There is a problem when the user tries to unload a module that has
defined wrappers from a shell function. In this case the module can't
be unloaded immediately since the wrapper function is still on the
call stack. The zsh code delays unloading modules until all wrappers
from them have finished. To hide this from the user, the module's
cleanup function is run immediatly so that all builtins, condition
codes, and wrapper function defined by the module are
de-registered. But if there is some module-global state that has to be 
finalized (e.g. some memory that has to be freed) and that is used by
the wrapper functions finalizing this data in the cleanup function
won't work.
This is why ther are two functions each for the initialization and
finalization of modules. The `boot'- and `cleanup'-functions are run
whenever the user calls `zmodload' or `zmodload -u' and should only
register or de-register the module's interface that is visible to the
user. Anything else should be done in the `setup'- and
`finish'-functions. Otherwise modules that other modules depend upon
may destroy their state too early and wrapper functions in the latter
modules may stop working since the state they use is already destroyed.

Documentation
-------------

* Edit only the .yo files.  All other formats (man pages, TeXinfo, HTML,
  etc.) are automatically generated from the yodl source.

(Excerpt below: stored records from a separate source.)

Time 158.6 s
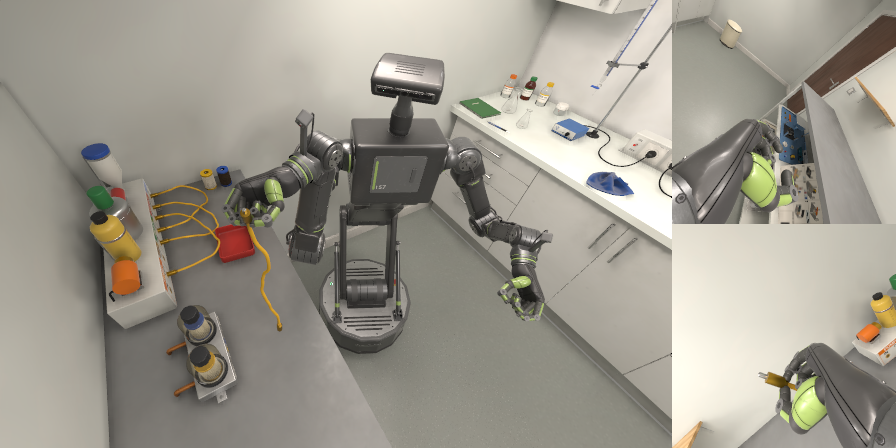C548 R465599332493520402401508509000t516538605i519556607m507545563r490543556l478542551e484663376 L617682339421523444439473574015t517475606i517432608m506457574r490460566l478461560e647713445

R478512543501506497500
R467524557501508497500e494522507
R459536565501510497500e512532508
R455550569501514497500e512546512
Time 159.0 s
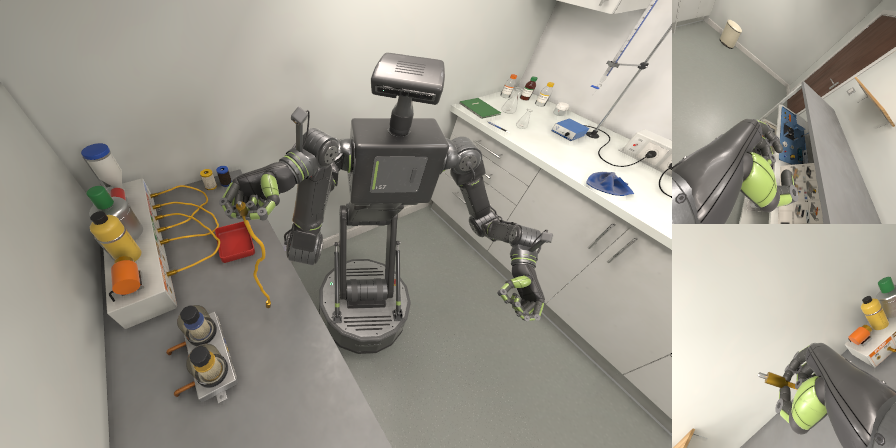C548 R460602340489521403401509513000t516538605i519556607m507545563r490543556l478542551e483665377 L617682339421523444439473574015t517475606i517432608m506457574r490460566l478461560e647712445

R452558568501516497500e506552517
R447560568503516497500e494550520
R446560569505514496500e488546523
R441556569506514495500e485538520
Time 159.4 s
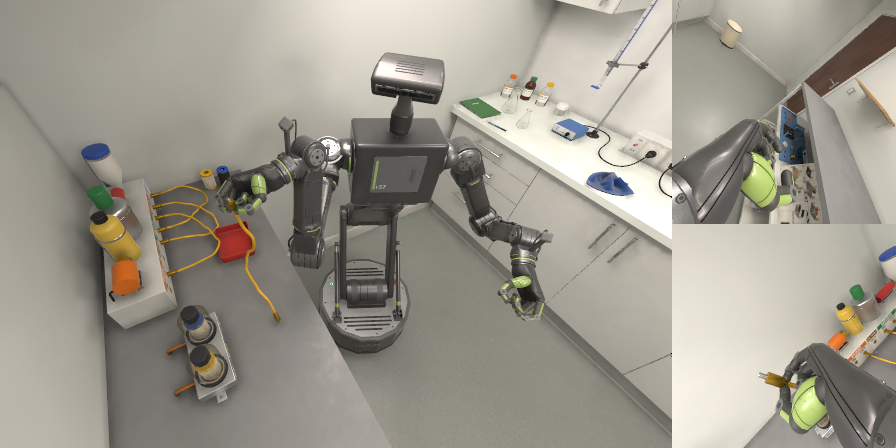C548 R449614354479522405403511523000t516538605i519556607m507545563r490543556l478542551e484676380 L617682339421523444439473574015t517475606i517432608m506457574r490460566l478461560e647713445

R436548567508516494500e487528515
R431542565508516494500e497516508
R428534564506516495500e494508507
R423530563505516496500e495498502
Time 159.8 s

* Always use the correct markup.  em() is used for emphasis, and bf()
  for citations.  tt() marks text that is literal input to or output
  from the shell.  var() marks metasyntactic variables.

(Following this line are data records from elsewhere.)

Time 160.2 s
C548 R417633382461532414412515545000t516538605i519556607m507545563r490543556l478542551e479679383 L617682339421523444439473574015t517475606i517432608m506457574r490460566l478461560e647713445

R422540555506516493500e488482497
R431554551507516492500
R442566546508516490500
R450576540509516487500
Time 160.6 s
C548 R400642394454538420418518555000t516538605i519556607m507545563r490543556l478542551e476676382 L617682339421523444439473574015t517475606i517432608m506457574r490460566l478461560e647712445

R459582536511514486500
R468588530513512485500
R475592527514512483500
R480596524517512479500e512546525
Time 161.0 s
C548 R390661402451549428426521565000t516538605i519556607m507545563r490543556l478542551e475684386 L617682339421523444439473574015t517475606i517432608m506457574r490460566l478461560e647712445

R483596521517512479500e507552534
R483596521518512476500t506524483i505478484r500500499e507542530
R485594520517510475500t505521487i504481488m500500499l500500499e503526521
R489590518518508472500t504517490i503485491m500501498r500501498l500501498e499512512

* In addition to appropriate markup, always use quotes (`') where
  appropriate.  Specifically, use quotes to mark text that is not a part
  of the actual text of the documentation (i.e., that it is being quoted).
  In principle, all combinations of quotes and markup are possible,
  because the purposes of the two devices are completely orthogonal.
  For example,

      Type `tt(xyzzy)' to let zsh know you have played tt(advent).
      Saying `plugh' aloud doesn't have much effect, however.

  In this case, "zsh" is normal text (a name), "advent" is a command name
  ocurring in the main text, "plugh" is a normal word that is being quoted
  (it's the user that says `plugh', not the documentation), and "xyzzy"
  is some text to be typed literally that is being quoted.